The next day, I met another friend of Vini's, Alexandre, and we went to Barra, to the beach where we just chilled all day. Then we took the bus back to Taquara, which took a good hour and a half, easily. From there, I went online to check on my flight, which was leaving the next morning. That was when I noticed a little attention symbol on my reservation. This I tried to understand, but got translated for me anyway. The note stated that my reservation did not go through. So, we called the airline and we called the site which I purchased the ticket and they regretted to inform me that my reservation was not made, but that I could still fly on the same flight for R$500. I originally paid R$100. So, that's that. I went back to Vila Valqueire and slept.

And slept. I didn't wake up until noon, when the phone rang. Anna's ex-girlfriend in a panic. My entertainment for the day: brazilian lesbian drama. The problem was I really didn't understand it fully, so I was just awkwardly there, with nothing to do (It's VV afterall). I went for a walk in the 30 degree winter chill and sent my resumé and cover letter to WiseUp, another English school in Rio.

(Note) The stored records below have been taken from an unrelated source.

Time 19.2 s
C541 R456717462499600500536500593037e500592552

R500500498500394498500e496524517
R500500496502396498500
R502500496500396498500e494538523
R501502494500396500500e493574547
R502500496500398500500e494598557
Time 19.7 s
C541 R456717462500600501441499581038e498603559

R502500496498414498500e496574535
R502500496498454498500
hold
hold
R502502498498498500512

WiseUp actually hires in October, so I may or may not end up getting a job sooner, if I get offered anything. I would prefer to travel still. I have so many ideas about these next few months! That evening, I waited around for a call from Alexandre, who was supposed to let me know about going to a futebol game. I finally called him and he told me that we were late and that I would have to bus to the stadium by myself if I was going to make it. I debated doing this because it was already dark and I needed to bus to Maracanã, close to downtown, by myself. Since my day was so uneventful, the thought of an uneventful night sitting around Vini's apartment was awful. So I ran for the bus, and made it in time for the game. Well, for the VIP passes which were going to get us in for free. One month in Brazil, and I'm at a Carioca futebol game in the stadium which will host the next World Cup Final. And from inside the stadium, I saw the Christ for the first time, the day I was supposed to leave Rio. Some tourist I am... The game turned out to be uneventful, with a final score of 0-0 for the Flamengos (one of the teams from Rio) and the Atléticos (from Minas Gerias). That night, it took us so long to get back, that I was too scared to bus by myself to Vila Valqueire (Vini was not with us), so I spent the night in Taquara. Staying in Rio: I know the typical Copacabana, Ipanema and Lapa, but most of all, I know Vila Valqueire and Taquara. WTF.

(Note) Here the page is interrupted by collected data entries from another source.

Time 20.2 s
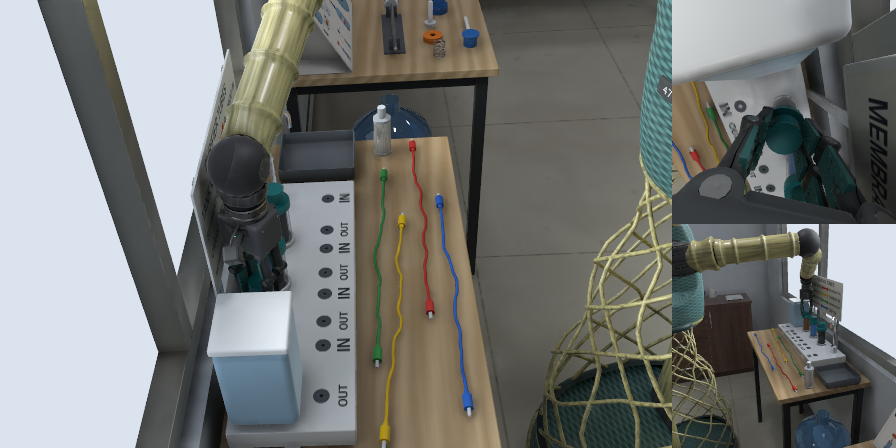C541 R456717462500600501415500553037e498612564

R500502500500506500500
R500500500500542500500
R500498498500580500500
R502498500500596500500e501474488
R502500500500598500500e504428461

The next day, yesterday actually, I got up bright at early (by this I mean, I woke up at 6am, to make sure I would make it to Vini's before he left for work, and slept for 10 minutes) and headed to Recreio beach. I ended up going with a guy that I met through Alexandre, the guy who snuck us into Maracanã for the game, Fabio. Now Fabio doesn't speak or understand a word of English, so it was a fantastic day for me to practice my portuguese. By the end of the day, my comprehension was much better and I was able to exchange ideas with him fairly easily. I slept all day in the sun, getting a nasty burn on my ass (I guess I forgot how small these bottoms are). Then, we headed back and I found my way back to Vini's where I took a nap and then got ready to go to Lapa. Friday night in Lapa is very exciting, people all over the streets, drinking and smoking. As I walked, Fabio pulled my purse around so it would be in front of me, like a good Brazilian. Always a good idea, but it was too late. I looked inside my purse and my wallet was gone. Surprise surprise! I lost R$40, CAD$15 and USD$4, so not too terrible. But my mastercard was in there, so I had to cancel it. Luckily, no nasty charges. Also lucky that it was a pick pocket; there was no knife, no threats, and I was safe. Still a bummer, though. That was within the first five minutes of our night in Lapa, so I didn't let it bother me. Alexandre and Fabio payed for everything anyways :P We stayed until about 4am or so and headed to the bus station, where we waited for an hour and a half before our bus finally arrived. I slept on the bus to Taquara, and by the time we got there, it was light out (and remember that it is winter here).

Today, I took transit out to Copacabana and purchased my flight to Salvador. This one is definately valid, now, so I will be leaving on Wednesday, September 1st at 7am.